楼主:平湖月满  时间:2010-10-04 17:24:33
[续前]
三、 樊燮诬告
一位知名学者这样评述晚清的曾左李三人:“曾国藩做人,左宗棠做事,李鸿章做官”。以“做事”二字概括左宗棠,贴切吗?
如果仔细研究一下左宗棠的人生,可以说,他的成就恰恰得益于没有少年时期一帆风顺科举成名,而且早早就退出了科场。
如果左宗棠在年轻时就进入官场,当然只能从基层做起,举头望去,满眼都是比自己官大的老爷,按照规矩,必须处处点头哈腰、巴结逢迎,过节送礼,过年行贿,还少不了按照黑心上级的命令去坑蒙拐骗搜刮地皮。对一个极富个性的人来讲,这些当然是很难接受的,于是,他的官场生涯大概免不了这样三种结局:第一种,实在无法忍耐,主动辞职,仍然回老家去当湘上农人;第二种,硬着头皮干,一来二去,得罪了一大群人,不知道什么时候被安了个什么罪名,革职回家,还不如第一种;第三种,既来之,则安之,久入鲍鱼之肆,慢慢地就不觉得有什么不习惯了,官场里的那一套逐渐改变了他原来的个性,于是,那个大清公务员团队中,又增加了一个人们司空见惯、毫无特色的成员,这样,也就不会有后来那个左宗棠了。然而,他所走的是一条极其罕见的路,有许多偶然因素,才使后来的晚清史上,出现了左宗棠这个人物。
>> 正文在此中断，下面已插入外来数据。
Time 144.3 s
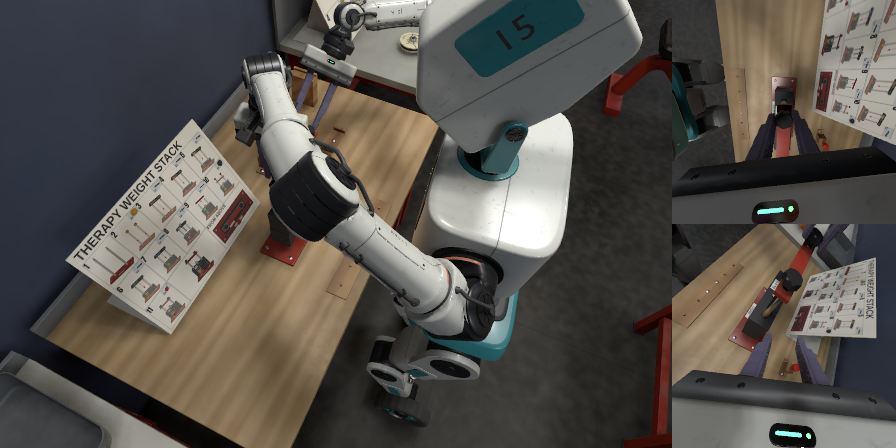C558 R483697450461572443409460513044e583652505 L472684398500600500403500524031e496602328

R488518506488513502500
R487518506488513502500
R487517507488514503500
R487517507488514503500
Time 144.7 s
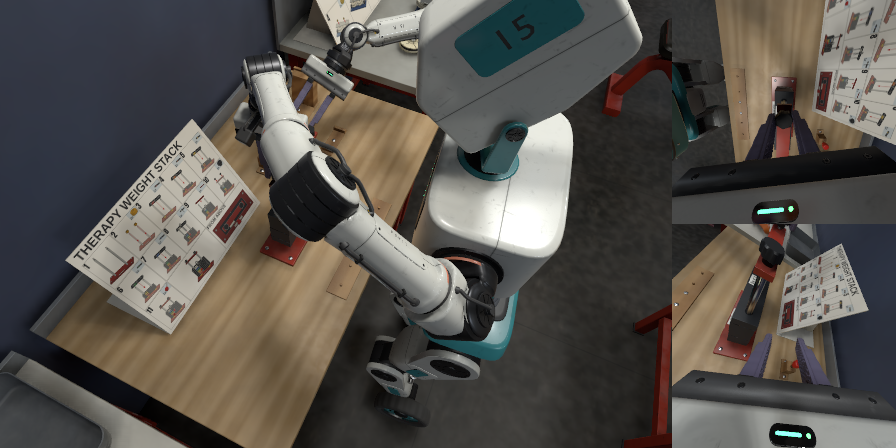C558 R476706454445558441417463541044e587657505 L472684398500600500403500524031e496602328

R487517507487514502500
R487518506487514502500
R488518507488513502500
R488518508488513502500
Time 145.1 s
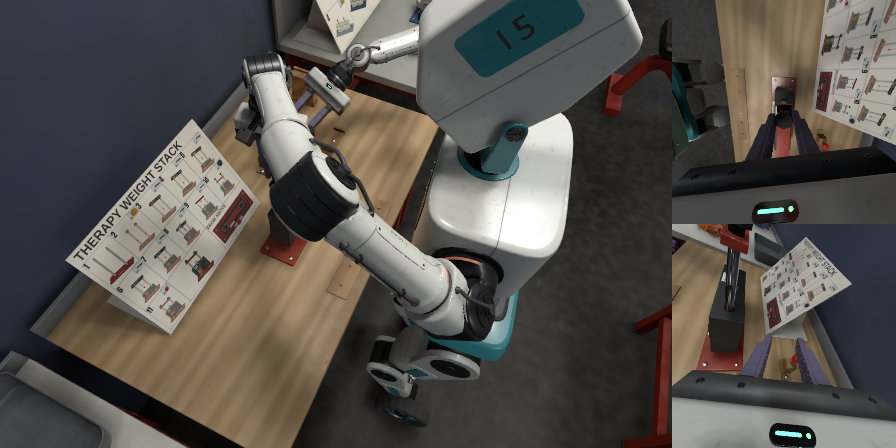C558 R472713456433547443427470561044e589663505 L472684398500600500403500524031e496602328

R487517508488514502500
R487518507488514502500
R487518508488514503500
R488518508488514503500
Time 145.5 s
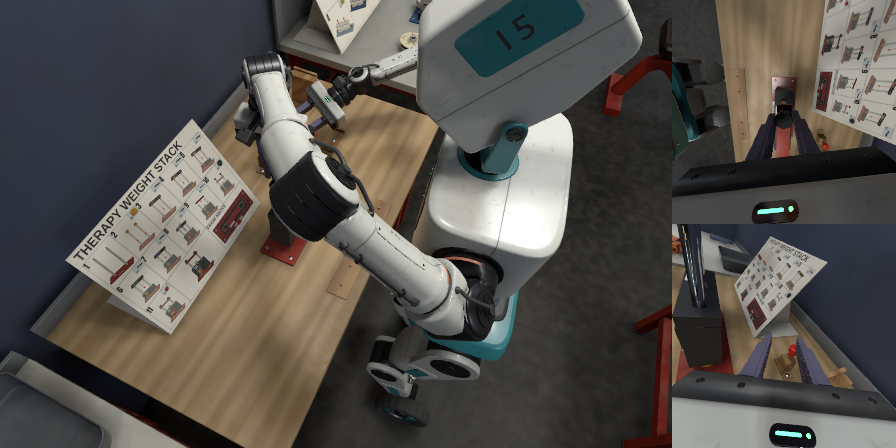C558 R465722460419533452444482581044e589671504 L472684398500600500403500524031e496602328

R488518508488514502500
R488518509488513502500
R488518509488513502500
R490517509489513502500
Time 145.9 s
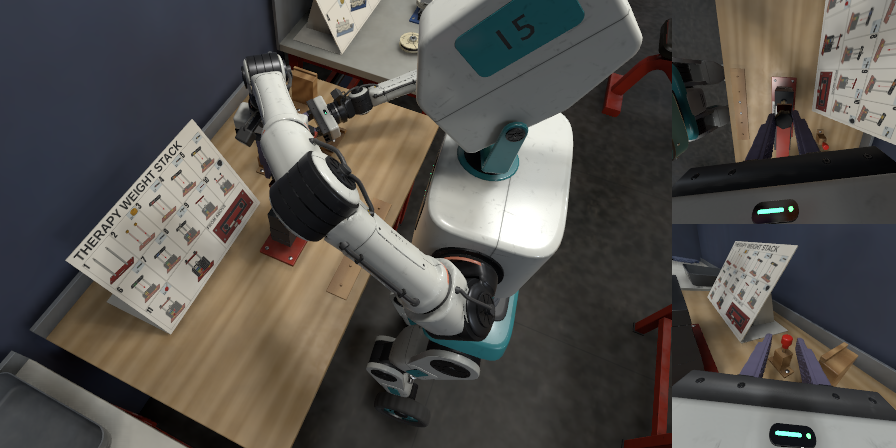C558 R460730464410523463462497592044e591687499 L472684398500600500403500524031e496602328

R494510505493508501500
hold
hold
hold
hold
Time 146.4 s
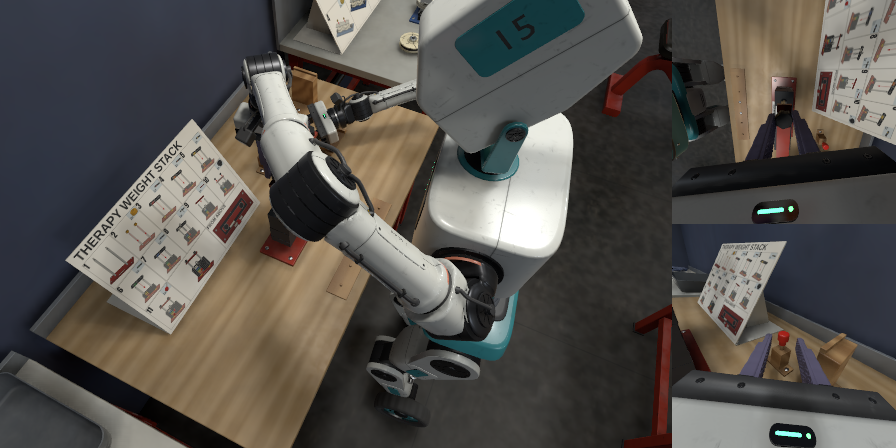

可以说,左宗棠步入官场的过程,完全是一个任何人都无法预知的突发事件,充满了传奇色彩,本帖不是小说,仍然只能根据各种史料的内容,去追寻历史的真相,对以往的种种论述、评论,进行分析和思考。
早在咸丰三年四月,刚刚第二次担任湖南巡抚的骆秉章就向清廷保荐左宗棠以同知直隶州选用,对于那些在科举道路上艰难跋涉的读书人来说,这已经比考中进士之后只能担任知县的情况职务高了许多,应该是梦寐以求的事,但左宗棠却推辞了。对于当官,他的确是有种种顾虑的。
左宗棠进入湘幕,声名远播,胡林翼在给左宗棠的书信中说:“丈在小淹,自嗟迟暮,世无知者,则曰除非帝赉良弼乃可耳。今已名在九重,而转有忧色。能忧,是吾丈见道处。”
胡林翼跟左宗棠同岁,又是世交好友,情同手足,一直兄弟相称。但胡林翼是陶桄的姐夫,左宗棠是陶桄的岳父,从这个关系上论,胡林翼称左宗棠为“丈”,算是客气。这里是说,左宗棠从前在安化小淹陶家教书时,经常嗟叹身居深山,无人知晓,随着时光流逝,一天天老去。这里引用了尚书中殷高宗武丁得贤相傅说辅佐的典故,除非有“梦帝赉予良弼”那样的奇迹,才能让自己的满腹经纶得到施展的机会。而现在已经连皇帝都知道你的名气了,却反而发起愁来了,能发愁,也是你很有眼光的表现。胡林翼的这种说法,证明左宗棠的心情的确是很矛盾的:一方面对于自己胸中的学问长期不得施展,白白浪费而深感遗憾,另一方面却又对一旦步入官场,充满了畏惧和顾虑。
为什么后来左宗棠的名气连皇帝都知道了,他却反而发起愁来了呢?原来,咸丰五年年底,一个名叫宗稷辰的御史,按照朝廷的要求举荐人才,上报了好几个人,左宗棠列于首位,这位御史称他“不求荣利,迹甚微而功甚伟。若使独当一面,必不下于胡林翼诸人”。宗稷辰是浙江会稽人,与左宗棠“无一面之缘,一字之交”,他举荐左宗棠,完全是因为听到湖南、湖北官员的反映,可见左宗棠在当时已经有了很大的名气。清廷一听此人竟有不下于胡林翼诸人的本领,便下旨命湖南巡抚“出具切实考语,送部引见。”看这个架势,当时在骆幕中的左宗棠,已经不能继续在那里待下去,只能按照清廷的要求,开具鉴定,然后送北京吏部,见过皇帝之后,便要重新安排工作了。该怎样应付这样的局面,绕过这个难题呢?这大概就是左宗棠发愁的原因。
在骆秉章的奏稿中,查不到对于这份上谕的答复。直到咸丰七年五月,咸丰才又发了这样一道关于左宗棠的上谕:“经骆秉章奏,该员有志观光,俟湖南军务告竣,遇会试之年,再行给咨送部引见。”
通过跟骆秉章相处,两人如鱼得水,关系十分融洽,左宗棠已经在骆秉章那种十分罕见的信任和支持下,得到了一个施展平生所学的平台。 由于不是实缺命官,无须上下打点、应付方方面面,只要对骆秉章一人负责即可,而骆秉章也是一个讲求实际的人,不仅为官清廉,而且对左宗棠的才干欣赏备至,根本无须官场中的那一套,在这种情况下,少了许许多多的额外负担,左宗棠把自己的师爷角色演绎得风生水起、得心应手。如果舍弃这个平台,易地当官,由于深知自己“狷狭之性,不合时宜”,远不如当一个幕僚,无牵无挂轻松得多。二者做个比较,他当然不愿离开骆幕。[待续]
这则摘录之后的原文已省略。